We simplified our codebase by moving most of it to Node.js, which lets us easily expand the engineering team since good Rust talent is scarce. It also means that HY is no longer the only person who knows how everything works, which frees him up to do higher-value things (top-secret R&D stuff).
But by far the largest win was that we now have a proper abstraction to add new actions. This lets us build new business logic in hours, rather than days.
I'll give an example.
Let's say we want to implement a points program. This might require us to take snapshots of all LST balances every hour. Before, we had to build this service from scratch, which would have taken days. Now, any developer can now write that new action and hook it up to the system in a few hours. Better yet, that developer will have full confidence that it will run automatically, reliably, and ping us if it breaks.

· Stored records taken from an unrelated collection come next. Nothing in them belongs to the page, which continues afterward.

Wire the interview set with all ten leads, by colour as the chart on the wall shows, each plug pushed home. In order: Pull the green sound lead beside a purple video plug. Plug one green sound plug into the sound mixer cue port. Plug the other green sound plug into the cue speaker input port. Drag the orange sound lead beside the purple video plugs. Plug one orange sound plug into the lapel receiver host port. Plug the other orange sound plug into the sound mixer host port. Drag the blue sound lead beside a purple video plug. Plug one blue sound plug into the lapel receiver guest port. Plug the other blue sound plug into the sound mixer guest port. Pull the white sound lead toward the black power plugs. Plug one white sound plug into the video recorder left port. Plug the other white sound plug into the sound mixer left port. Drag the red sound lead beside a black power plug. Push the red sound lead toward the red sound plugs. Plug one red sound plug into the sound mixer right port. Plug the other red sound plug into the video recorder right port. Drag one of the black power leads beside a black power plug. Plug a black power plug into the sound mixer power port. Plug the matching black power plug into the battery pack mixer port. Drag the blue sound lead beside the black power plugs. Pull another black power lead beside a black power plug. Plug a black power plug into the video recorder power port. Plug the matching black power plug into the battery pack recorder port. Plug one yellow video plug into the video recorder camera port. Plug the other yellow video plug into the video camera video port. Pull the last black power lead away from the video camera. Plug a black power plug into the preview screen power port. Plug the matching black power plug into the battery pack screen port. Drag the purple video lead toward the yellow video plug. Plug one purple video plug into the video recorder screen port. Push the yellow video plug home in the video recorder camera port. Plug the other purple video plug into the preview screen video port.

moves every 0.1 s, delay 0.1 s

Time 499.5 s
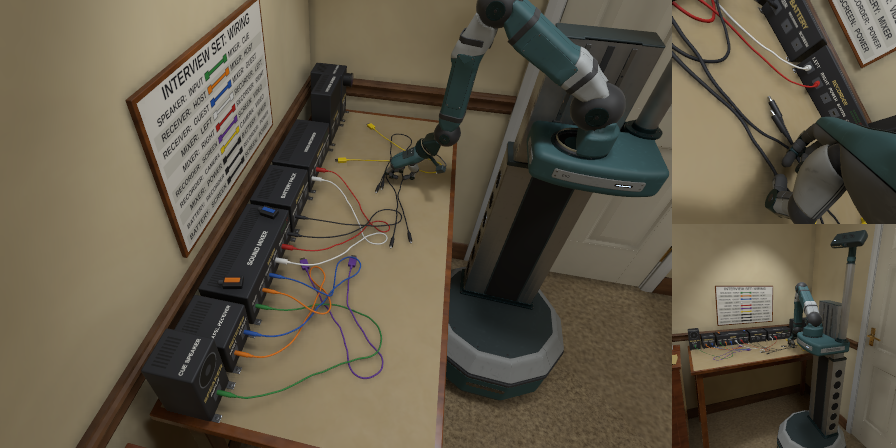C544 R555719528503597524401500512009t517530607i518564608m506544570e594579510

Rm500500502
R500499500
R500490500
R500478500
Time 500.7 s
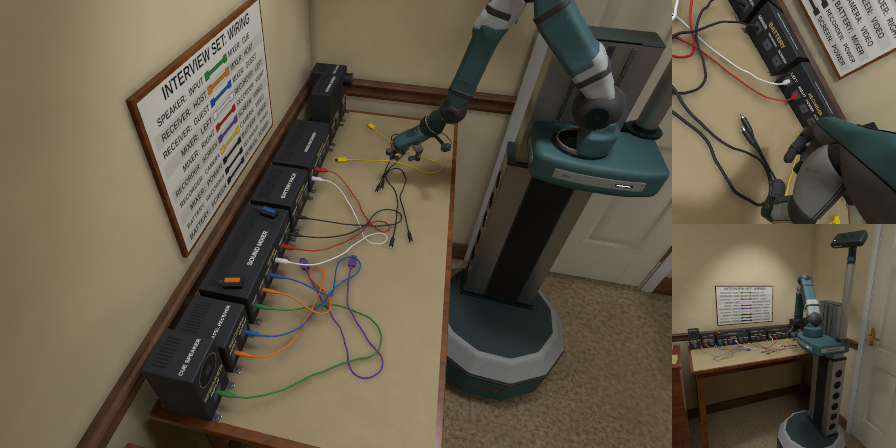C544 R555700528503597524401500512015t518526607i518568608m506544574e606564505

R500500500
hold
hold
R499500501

Less development time, more reliability, and more confidence. What's not to like?
This migration taught me a lot about patience. We agreed to take a moratorium on most public-facing features until we had finished the migration, and that was really hard. I will say it was worth it though – this foundational infrastructure took a few months to build, but we have already seen morale and velocity increase greatly.
And really, you can't put a price on HY's hairline, haha.